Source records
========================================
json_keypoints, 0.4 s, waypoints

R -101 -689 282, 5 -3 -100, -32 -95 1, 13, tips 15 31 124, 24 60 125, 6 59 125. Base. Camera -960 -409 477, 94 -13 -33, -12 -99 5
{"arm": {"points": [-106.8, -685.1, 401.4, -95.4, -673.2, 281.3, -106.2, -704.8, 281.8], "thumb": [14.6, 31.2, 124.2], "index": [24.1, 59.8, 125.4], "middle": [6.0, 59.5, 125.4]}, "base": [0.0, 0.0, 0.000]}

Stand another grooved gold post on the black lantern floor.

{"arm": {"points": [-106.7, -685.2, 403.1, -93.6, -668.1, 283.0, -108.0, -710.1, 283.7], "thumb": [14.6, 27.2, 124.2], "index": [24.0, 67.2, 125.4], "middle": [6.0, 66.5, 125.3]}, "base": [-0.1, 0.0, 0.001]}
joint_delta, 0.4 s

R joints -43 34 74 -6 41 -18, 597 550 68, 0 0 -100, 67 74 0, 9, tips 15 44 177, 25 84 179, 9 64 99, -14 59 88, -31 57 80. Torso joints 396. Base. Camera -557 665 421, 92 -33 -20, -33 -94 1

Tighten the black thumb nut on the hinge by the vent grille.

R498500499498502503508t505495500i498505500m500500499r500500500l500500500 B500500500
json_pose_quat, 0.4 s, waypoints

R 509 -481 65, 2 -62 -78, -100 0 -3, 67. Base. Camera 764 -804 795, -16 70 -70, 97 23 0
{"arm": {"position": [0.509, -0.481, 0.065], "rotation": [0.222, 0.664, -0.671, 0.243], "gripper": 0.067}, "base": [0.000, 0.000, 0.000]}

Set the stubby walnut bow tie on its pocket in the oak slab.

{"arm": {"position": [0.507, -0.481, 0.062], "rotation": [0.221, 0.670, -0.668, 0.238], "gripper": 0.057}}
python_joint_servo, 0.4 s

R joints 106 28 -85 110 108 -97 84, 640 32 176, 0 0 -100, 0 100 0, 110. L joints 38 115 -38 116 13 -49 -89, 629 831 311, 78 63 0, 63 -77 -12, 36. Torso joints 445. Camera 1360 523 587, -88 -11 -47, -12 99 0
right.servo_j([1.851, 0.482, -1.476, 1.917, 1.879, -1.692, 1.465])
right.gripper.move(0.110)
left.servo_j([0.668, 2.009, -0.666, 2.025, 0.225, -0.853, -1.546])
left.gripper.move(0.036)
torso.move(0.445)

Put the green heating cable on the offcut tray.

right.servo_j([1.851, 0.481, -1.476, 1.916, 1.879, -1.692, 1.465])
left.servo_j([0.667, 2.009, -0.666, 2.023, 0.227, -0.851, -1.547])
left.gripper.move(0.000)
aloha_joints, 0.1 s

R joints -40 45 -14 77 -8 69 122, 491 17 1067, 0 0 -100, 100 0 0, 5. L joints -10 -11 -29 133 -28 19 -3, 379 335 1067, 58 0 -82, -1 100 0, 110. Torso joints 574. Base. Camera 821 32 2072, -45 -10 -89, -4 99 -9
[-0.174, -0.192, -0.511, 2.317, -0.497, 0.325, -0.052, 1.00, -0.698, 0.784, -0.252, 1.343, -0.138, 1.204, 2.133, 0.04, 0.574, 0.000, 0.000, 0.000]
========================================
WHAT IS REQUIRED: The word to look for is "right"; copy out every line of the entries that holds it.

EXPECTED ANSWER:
right.servo_j([1.851, 0.482, -1.476, 1.917, 1.879, -1.692, 1.465])
right.gripper.move(0.110)
right.servo_j([1.851, 0.481, -1.476, 1.916, 1.879, -1.692, 1.465])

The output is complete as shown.